Watch this Pydata video for more best practices for working with jupyter notebooks. The speaker even goes has far as saying that your notebooks should be as small as 4-10 cells each.
You can run your jupyter notebooks without opening the jupyter kernel and can convert it into multiple formats, such as PDF or HTML, using the `nbconvert' module.
# a notebook being executed from a command line using nbconvert
jupyter nbconvert --to notebook --execute mynotebook.ipynb
2. Documentation
Now that you have opted against a strictly jupyter notebook approach, a well documented project is the best way forward. Make sure you follow PEP8.
PEP8 is a convention for writing code in python. Readability should not be overlooked. You should document your code well and for data science, specifically, make sure that you have documented the methodology of your data cleaning and processing strategy. For example, if you have imputed median or mean into a numerical attribute, or performed count encoding instead of one hot encoding, you should state clearly why you have opted for this approach over others.
To quote PEP8:
"code is more often read than it is written."
Fortunately, there are many tools to aid us in writing PEP8 format code. You can use an IDE's in-built tools or the pycodestyle
module. I recommend reading the zen of python. The code import this
will show you the zen.
>>> import this
"""
Beautiful is better than ugly.
Explicit is better than implicit.
Simple is better than complex.
Complex is better than complicated.
Flat is better than nested.
Sparse is better than dense.
Readability counts.
Special cases aren't special enough to break the rules.

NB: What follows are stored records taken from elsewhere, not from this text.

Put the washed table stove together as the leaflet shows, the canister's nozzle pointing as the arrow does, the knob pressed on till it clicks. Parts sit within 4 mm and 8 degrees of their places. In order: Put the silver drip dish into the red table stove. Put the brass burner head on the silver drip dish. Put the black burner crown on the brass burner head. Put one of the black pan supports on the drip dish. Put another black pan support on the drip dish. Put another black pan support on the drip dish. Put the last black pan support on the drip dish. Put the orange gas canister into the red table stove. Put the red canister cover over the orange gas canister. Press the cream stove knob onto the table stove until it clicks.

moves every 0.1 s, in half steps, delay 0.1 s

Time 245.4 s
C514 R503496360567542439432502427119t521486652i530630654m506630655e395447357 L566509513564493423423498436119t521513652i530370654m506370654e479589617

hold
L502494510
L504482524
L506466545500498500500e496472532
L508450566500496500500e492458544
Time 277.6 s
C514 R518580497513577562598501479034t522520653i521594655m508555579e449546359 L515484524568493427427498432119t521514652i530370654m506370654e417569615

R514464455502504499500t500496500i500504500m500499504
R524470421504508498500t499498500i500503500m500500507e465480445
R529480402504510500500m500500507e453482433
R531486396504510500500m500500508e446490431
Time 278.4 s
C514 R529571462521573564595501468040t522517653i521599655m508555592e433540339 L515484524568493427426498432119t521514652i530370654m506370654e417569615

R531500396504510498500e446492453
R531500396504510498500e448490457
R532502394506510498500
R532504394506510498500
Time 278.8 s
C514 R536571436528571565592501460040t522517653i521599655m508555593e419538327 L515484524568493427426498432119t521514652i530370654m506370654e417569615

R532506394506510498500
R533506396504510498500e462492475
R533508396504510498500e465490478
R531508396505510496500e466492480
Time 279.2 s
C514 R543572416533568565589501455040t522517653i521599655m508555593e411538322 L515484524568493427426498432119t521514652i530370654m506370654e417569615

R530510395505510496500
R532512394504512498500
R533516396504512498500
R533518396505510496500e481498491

Although practicality beats purity.
Errors should never pass silently.
Unless explicitly silenced.
In the face of ambiguity, refuse the temptation to guess.
There should be one-- and preferably only one --obvious way to do it.
Although that way may not be obvious at first unless you're Dutch.
Now is better than never.
Although never is often better than *right* now.
If the implementation is hard to explain, it's a bad idea.
If the implementation is easy to explain, it may be a good idea.
Namespaces are one honking great idea -- let's do more of those!
"""
The benefit of well documented code allows you to use tools such as Sphinx. Sphinx is a documentation generator.
3. Testing
Having tests to check whether you get back what you expect from your code can increase your productivity massively. You may be required to change a function or class within your code to factor in a new category or column. A well written test would be able to catch any bugs that may have been introduced from the changes. Google's approach is to write tests first before you code. This is a good practice to take on board. Without tests this would go by unnoticed.

Tests are a complex topic, which is why they are most often not carried out. However, having simple tests are better than having none. Being able to write maintainable methods to validate your code, alongside other tools, such as Codecov will tell you which part of your code is being covered by your tests. This will make writing your test methods easier.
As discussed in my Starting with Package Managers and Docker Devcontainers blogs, the problem of "does not work on my computer" can occur. Having a well written test in place can check and allow you to understand what the problems are. This can avoid having to interpret the generic ImportError
or ValueError
.

Tools such as Travis CI can help, by continuously running your tests without you explicitly calling them via the command line. You can even introduce scheduled tests which can notify you if a test fails, this can allow you to catch bugs introduced by updates to your dependencies.
Summary
Learning key software engineering concepts can make your life easier as a data scientist. Utilising these concepts will make you productive, flexible and allow your solutions to be sustainable for long-term results. My next shorts blog post will cover python classes and object orientated programming (OOP).